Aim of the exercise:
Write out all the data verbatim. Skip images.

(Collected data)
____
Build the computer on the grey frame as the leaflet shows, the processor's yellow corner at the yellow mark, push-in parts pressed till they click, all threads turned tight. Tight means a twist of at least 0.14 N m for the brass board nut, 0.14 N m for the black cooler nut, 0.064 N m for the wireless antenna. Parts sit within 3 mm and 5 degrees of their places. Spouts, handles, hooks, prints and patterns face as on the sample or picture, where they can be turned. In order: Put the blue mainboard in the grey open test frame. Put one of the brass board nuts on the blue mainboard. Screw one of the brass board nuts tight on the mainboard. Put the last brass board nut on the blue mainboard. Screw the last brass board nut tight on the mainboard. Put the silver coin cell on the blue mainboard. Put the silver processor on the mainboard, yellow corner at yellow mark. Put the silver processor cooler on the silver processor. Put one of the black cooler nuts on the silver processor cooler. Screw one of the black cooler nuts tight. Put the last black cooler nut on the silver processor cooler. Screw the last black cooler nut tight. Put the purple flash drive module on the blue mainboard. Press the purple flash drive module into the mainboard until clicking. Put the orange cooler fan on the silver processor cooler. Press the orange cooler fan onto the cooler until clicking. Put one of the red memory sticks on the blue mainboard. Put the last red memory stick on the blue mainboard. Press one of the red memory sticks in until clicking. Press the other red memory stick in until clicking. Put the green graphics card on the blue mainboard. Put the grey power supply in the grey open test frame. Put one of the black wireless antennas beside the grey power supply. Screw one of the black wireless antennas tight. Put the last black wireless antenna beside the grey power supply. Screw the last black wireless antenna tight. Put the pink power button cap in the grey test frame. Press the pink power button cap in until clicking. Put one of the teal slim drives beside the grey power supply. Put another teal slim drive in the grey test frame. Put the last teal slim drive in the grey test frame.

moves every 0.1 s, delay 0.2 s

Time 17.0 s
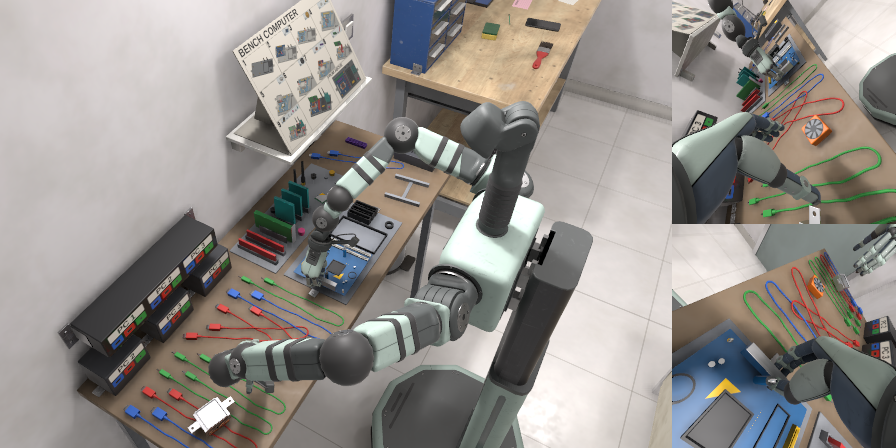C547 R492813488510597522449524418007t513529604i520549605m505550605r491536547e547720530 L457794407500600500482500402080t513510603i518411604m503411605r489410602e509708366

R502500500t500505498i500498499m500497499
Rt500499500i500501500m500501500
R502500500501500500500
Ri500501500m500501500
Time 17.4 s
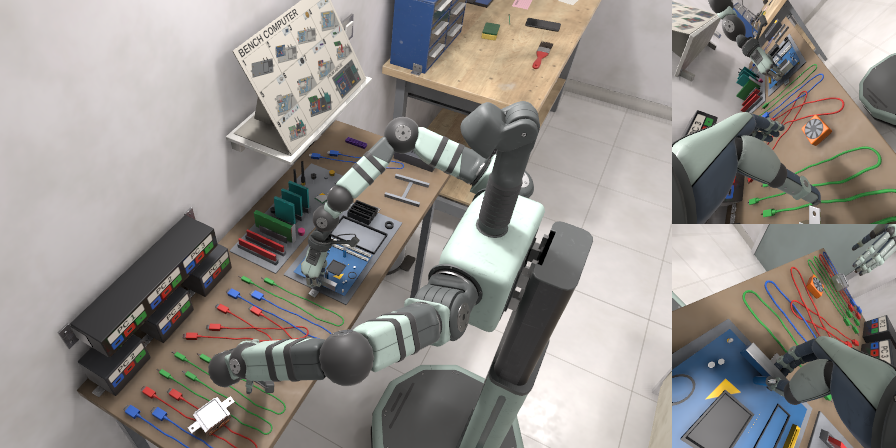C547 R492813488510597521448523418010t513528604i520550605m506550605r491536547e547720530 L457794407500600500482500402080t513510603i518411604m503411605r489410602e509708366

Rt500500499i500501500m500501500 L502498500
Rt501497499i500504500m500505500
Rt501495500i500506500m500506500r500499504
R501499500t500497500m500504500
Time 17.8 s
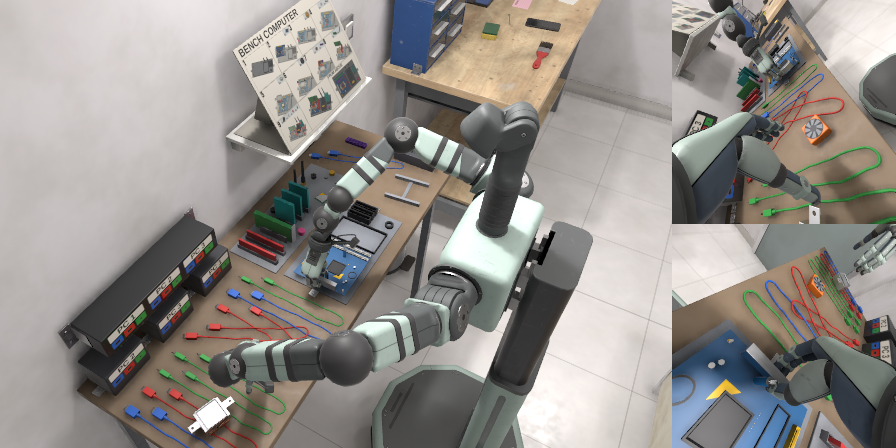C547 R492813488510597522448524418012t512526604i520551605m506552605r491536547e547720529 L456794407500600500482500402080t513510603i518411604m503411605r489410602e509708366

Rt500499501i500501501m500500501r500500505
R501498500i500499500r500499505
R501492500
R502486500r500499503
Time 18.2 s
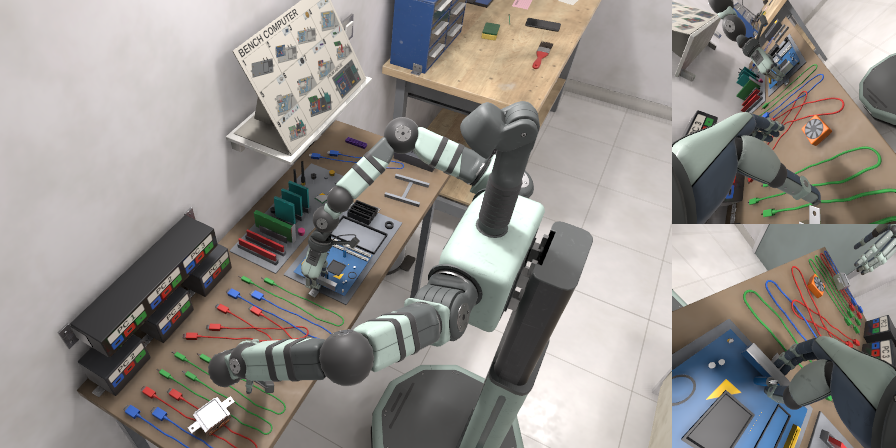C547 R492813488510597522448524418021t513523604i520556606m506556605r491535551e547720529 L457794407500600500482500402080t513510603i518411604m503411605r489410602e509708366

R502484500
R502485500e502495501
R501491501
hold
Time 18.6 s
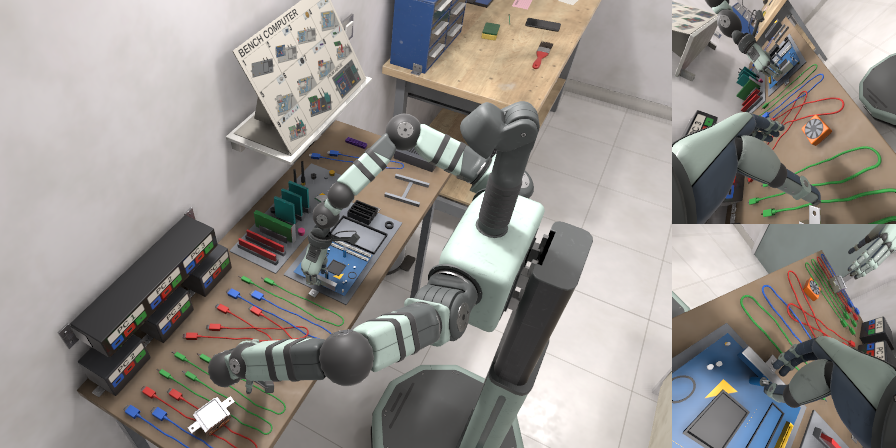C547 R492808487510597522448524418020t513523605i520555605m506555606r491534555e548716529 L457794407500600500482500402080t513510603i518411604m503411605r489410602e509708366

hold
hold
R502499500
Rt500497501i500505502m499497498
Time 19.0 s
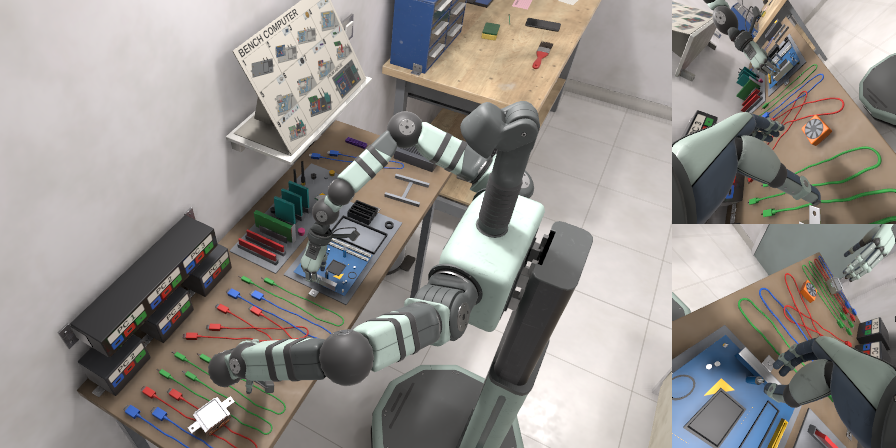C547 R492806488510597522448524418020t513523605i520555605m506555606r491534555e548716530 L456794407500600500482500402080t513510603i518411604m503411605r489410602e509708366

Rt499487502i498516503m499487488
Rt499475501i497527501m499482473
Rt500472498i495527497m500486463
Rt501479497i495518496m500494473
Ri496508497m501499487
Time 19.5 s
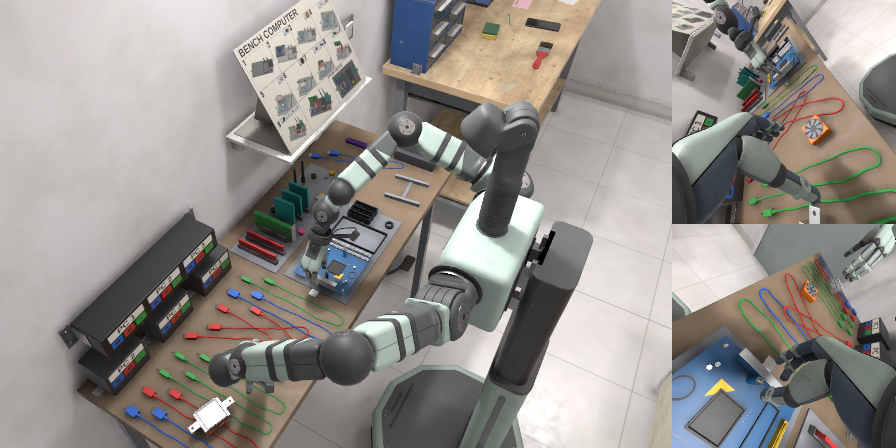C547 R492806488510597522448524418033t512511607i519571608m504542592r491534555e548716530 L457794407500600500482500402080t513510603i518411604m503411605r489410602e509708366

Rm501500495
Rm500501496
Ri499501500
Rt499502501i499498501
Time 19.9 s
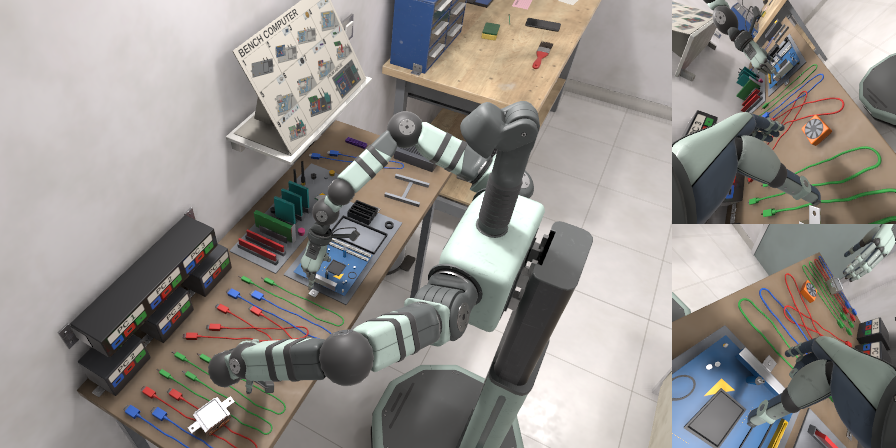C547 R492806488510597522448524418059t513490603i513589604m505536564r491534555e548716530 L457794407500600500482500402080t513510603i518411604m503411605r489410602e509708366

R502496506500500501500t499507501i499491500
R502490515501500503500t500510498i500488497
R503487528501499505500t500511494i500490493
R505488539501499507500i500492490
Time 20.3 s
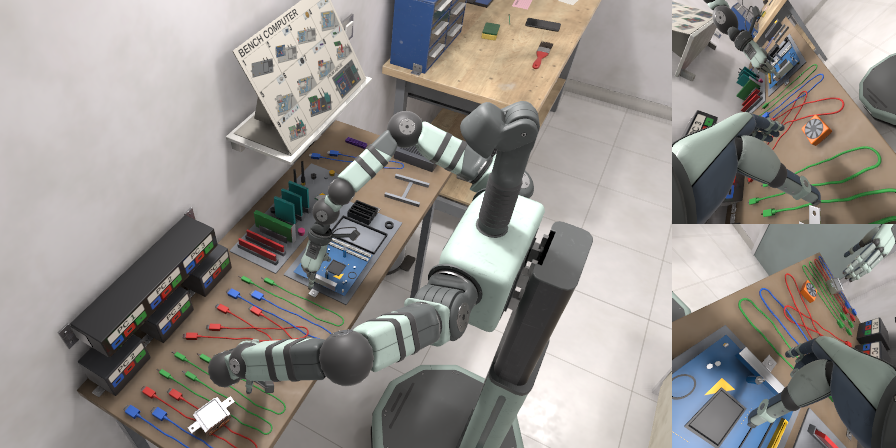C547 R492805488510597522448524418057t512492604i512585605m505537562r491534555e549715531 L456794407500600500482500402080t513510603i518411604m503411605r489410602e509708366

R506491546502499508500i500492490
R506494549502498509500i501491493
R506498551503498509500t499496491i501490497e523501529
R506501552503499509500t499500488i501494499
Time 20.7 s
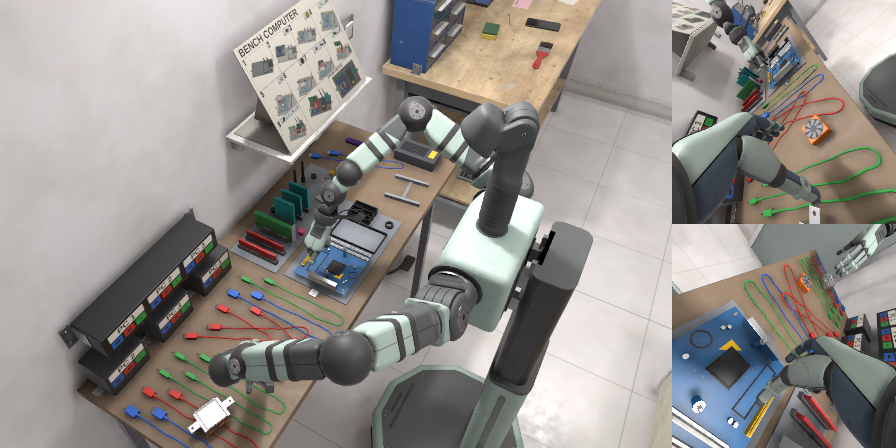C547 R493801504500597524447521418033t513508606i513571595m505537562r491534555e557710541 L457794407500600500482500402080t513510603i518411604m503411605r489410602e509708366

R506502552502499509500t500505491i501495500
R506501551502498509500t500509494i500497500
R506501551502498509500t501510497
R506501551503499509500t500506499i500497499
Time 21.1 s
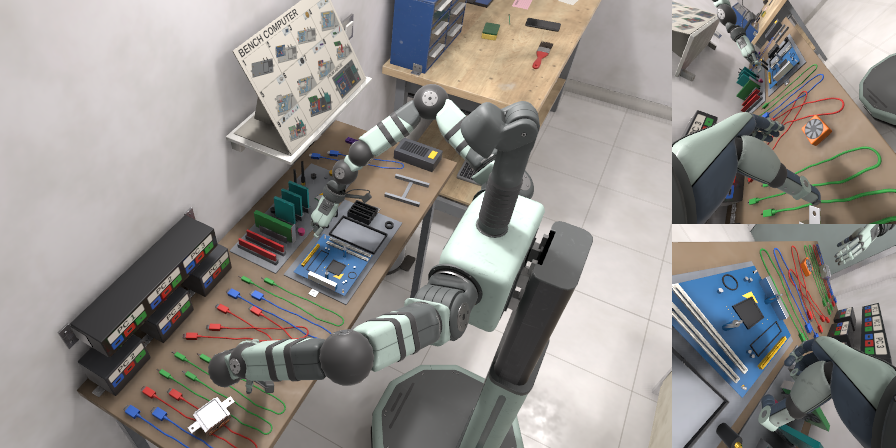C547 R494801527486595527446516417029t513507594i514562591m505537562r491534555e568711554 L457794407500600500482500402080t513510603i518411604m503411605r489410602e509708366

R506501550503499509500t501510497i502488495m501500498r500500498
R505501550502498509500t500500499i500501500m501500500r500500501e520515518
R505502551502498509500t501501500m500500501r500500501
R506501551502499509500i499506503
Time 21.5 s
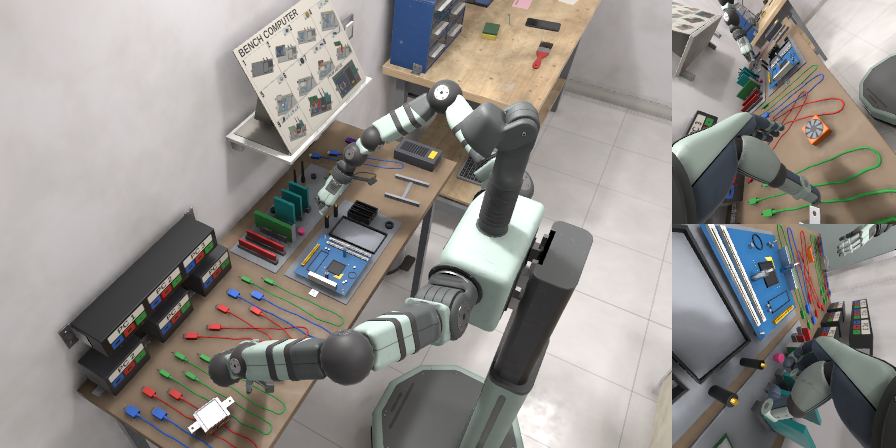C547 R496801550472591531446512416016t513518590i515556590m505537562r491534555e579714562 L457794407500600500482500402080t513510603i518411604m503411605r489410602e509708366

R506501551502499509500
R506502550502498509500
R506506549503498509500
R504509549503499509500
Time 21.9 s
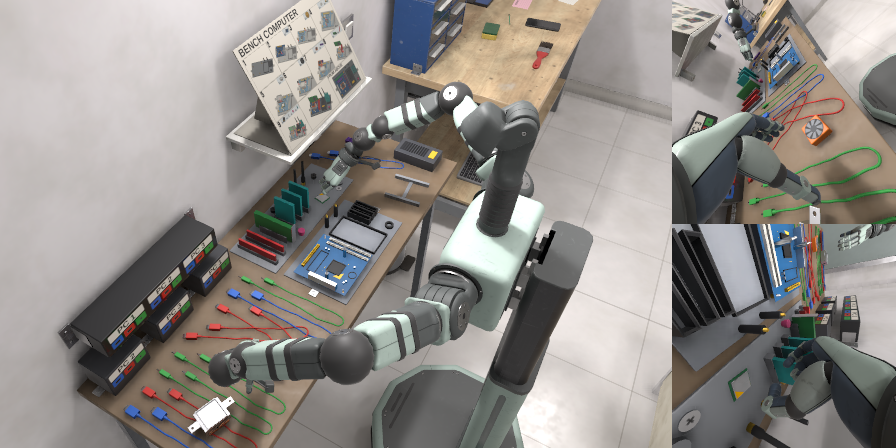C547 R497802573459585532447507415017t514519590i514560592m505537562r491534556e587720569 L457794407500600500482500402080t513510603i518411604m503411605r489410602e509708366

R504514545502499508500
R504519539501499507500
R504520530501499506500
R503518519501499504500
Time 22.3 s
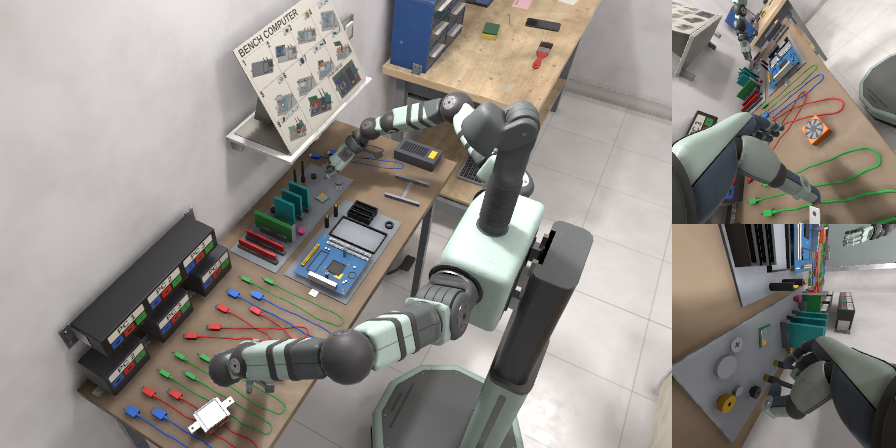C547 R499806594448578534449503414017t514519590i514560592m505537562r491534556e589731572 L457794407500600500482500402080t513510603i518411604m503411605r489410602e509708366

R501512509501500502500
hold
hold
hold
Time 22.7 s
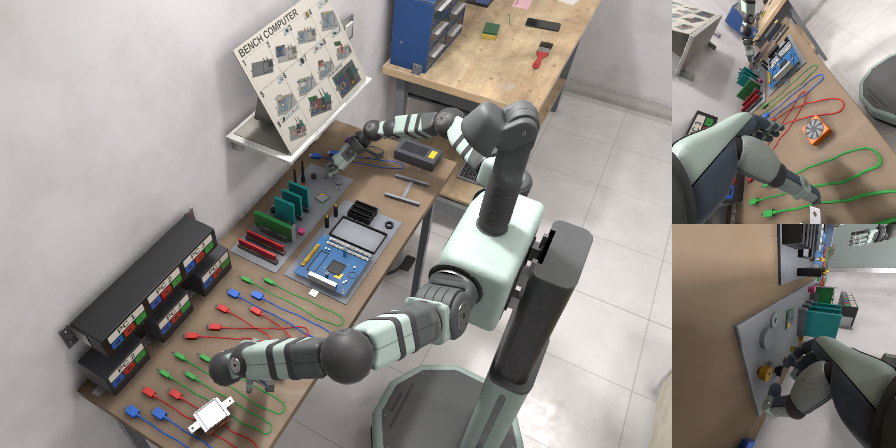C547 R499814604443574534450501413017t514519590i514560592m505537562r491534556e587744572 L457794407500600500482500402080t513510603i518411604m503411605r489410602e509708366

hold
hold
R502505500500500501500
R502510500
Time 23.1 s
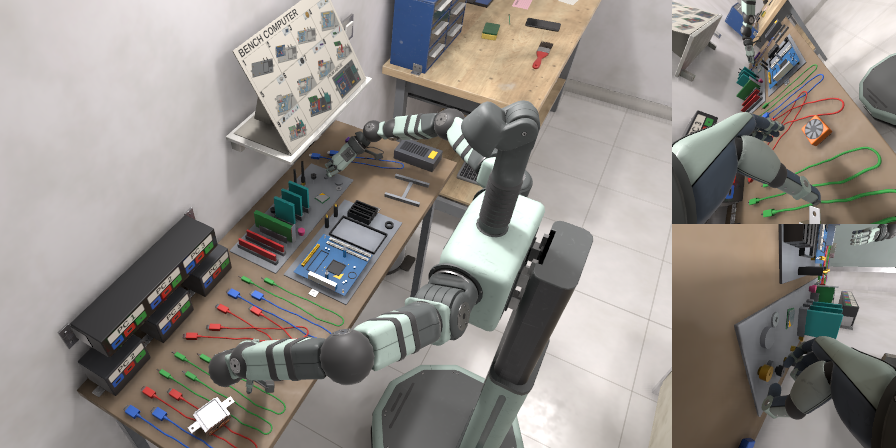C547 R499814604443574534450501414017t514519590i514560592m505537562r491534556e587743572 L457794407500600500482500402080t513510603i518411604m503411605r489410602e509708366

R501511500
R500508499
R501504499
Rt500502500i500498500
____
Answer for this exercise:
Build the computer on the grey frame as the leaflet shows, the processor's yellow corner at the yellow mark, push-in parts pressed till they click, all threads turned tight. Tight means a twist of at least 0.14 N m for the brass board nut, 0.14 N m for the black cooler nut, 0.064 N m for the wireless antenna. Parts sit within 3 mm and 5 degrees of their places. Spouts, handles, hooks, prints and patterns face as on the sample or picture, where they can be turned. In order: Put the blue mainboard in the grey open test frame. Put one of the brass board nuts on the blue mainboard. Screw one of the brass board nuts tight on the mainboard. Put the last brass board nut on the blue mainboard. Screw the last brass board nut tight on the mainboard. Put the silver coin cell on the blue mainboard. Put the silver processor on the mainboard, yellow corner at yellow mark. Put the silver processor cooler on the silver processor. Put one of the black cooler nuts on the silver processor cooler. Screw one of the black cooler nuts tight. Put the last black cooler nut on the silver processor cooler. Screw the last black cooler nut tight. Put the purple flash drive module on the blue mainboard. Press the purple flash drive module into the mainboard until clicking. Put the orange cooler fan on the silver processor cooler. Press the orange cooler fan onto the cooler until clicking. Put one of the red memory sticks on the blue mainboard. Put the last red memory stick on the blue mainboard. Press one of the red memory sticks in until clicking. Press the other red memory stick in until clicking. Put the green graphics card on the blue mainboard. Put the grey power supply in the grey open test frame. Put one of the black wireless antennas beside the grey power supply. Screw one of the black wireless antennas tight. Put the last black wireless antenna beside the grey power supply. Screw the last black wireless antenna tight. Put the pink power button cap in the grey test frame. Press the pink power button cap in until clicking. Put one of the teal slim drives beside the grey power supply. Put another teal slim drive in the grey test frame. Put the last teal slim drive in the grey test frame.

moves every 0.1 s, delay 0.2 s

Time 17.0 s
C547 R492813488510597522449524418007t513529604i520549605m505550605r491536547e547720530 L457794407500600500482500402080t513510603i518411604m503411605r489410602e509708366

R502500500t500505498i500498499m500497499
Rt500499500i500501500m500501500
R502500500501500500500
Ri500501500m500501500
Time 17.4 s
C547 R492813488510597521448523418010t513528604i520550605m506550605r491536547e547720530 L457794407500600500482500402080t513510603i518411604m503411605r489410602e509708366

Rt500500499i500501500m500501500 L502498500
Rt501497499i500504500m500505500
Rt501495500i500506500m500506500r500499504
R501499500t500497500m500504500
Time 17.8 s
C547 R492813488510597522448524418012t512526604i520551605m506552605r491536547e547720529 L456794407500600500482500402080t513510603i518411604m503411605r489410602e509708366

Rt500499501i500501501m500500501r500500505
R501498500i500499500r500499505
R501492500
R502486500r500499503
Time 18.2 s
C547 R492813488510597522448524418021t513523604i520556606m506556605r491535551e547720529 L457794407500600500482500402080t513510603i518411604m503411605r489410602e509708366

R502484500
R502485500e502495501
R501491501
hold
Time 18.6 s
C547 R492808487510597522448524418020t513523605i520555605m506555606r491534555e548716529 L457794407500600500482500402080t513510603i518411604m503411605r489410602e509708366

hold
hold
R502499500
Rt500497501i500505502m499497498
Time 19.0 s
C547 R492806488510597522448524418020t513523605i520555605m506555606r491534555e548716530 L456794407500600500482500402080t513510603i518411604m503411605r489410602e509708366

Rt499487502i498516503m499487488
Rt499475501i497527501m499482473
Rt500472498i495527497m500486463
Rt501479497i495518496m500494473
Ri496508497m501499487
Time 19.5 s
C547 R492806488510597522448524418033t512511607i519571608m504542592r491534555e548716530 L457794407500600500482500402080t513510603i518411604m503411605r489410602e509708366

Rm501500495
Rm500501496
Ri499501500
Rt499502501i499498501
Time 19.9 s
C547 R492806488510597522448524418059t513490603i513589604m505536564r491534555e548716530 L457794407500600500482500402080t513510603i518411604m503411605r489410602e509708366

R502496506500500501500t499507501i499491500
R502490515501500503500t500510498i500488497
R503487528501499505500t500511494i500490493
R505488539501499507500i500492490
Time 20.3 s
C547 R492805488510597522448524418057t512492604i512585605m505537562r491534555e549715531 L456794407500600500482500402080t513510603i518411604m503411605r489410602e509708366

R506491546502499508500i500492490
R506494549502498509500i501491493
R506498551503498509500t499496491i501490497e523501529
R506501552503499509500t499500488i501494499
Time 20.7 s
C547 R493801504500597524447521418033t513508606i513571595m505537562r491534555e557710541 L457794407500600500482500402080t513510603i518411604m503411605r489410602e509708366

R506502552502499509500t500505491i501495500
R506501551502498509500t500509494i500497500
R506501551502498509500t501510497
R506501551503499509500t500506499i500497499
Time 21.1 s
C547 R494801527486595527446516417029t513507594i514562591m505537562r491534555e568711554 L457794407500600500482500402080t513510603i518411604m503411605r489410602e509708366

R506501550503499509500t501510497i502488495m501500498r500500498
R505501550502498509500t500500499i500501500m501500500r500500501e520515518
R505502551502498509500t501501500m500500501r500500501
R506501551502499509500i499506503
Time 21.5 s
C547 R496801550472591531446512416016t513518590i515556590m505537562r491534555e579714562 L457794407500600500482500402080t513510603i518411604m503411605r489410602e509708366

R506501551502499509500
R506502550502498509500
R506506549503498509500
R504509549503499509500
Time 21.9 s
C547 R497802573459585532447507415017t514519590i514560592m505537562r491534556e587720569 L457794407500600500482500402080t513510603i518411604m503411605r489410602e509708366

R504514545502499508500
R504519539501499507500
R504520530501499506500
R503518519501499504500
Time 22.3 s
C547 R499806594448578534449503414017t514519590i514560592m505537562r491534556e589731572 L457794407500600500482500402080t513510603i518411604m503411605r489410602e509708366

R501512509501500502500
hold
hold
hold
Time 22.7 s
C547 R499814604443574534450501413017t514519590i514560592m505537562r491534556e587744572 L457794407500600500482500402080t513510603i518411604m503411605r489410602e509708366

hold
hold
R502505500500500501500
R502510500
Time 23.1 s
C547 R499814604443574534450501414017t514519590i514560592m505537562r491534556e587743572 L457794407500600500482500402080t513510603i518411604m503411605r489410602e509708366

R501511500
R500508499
R501504499
Rt500502500i500498500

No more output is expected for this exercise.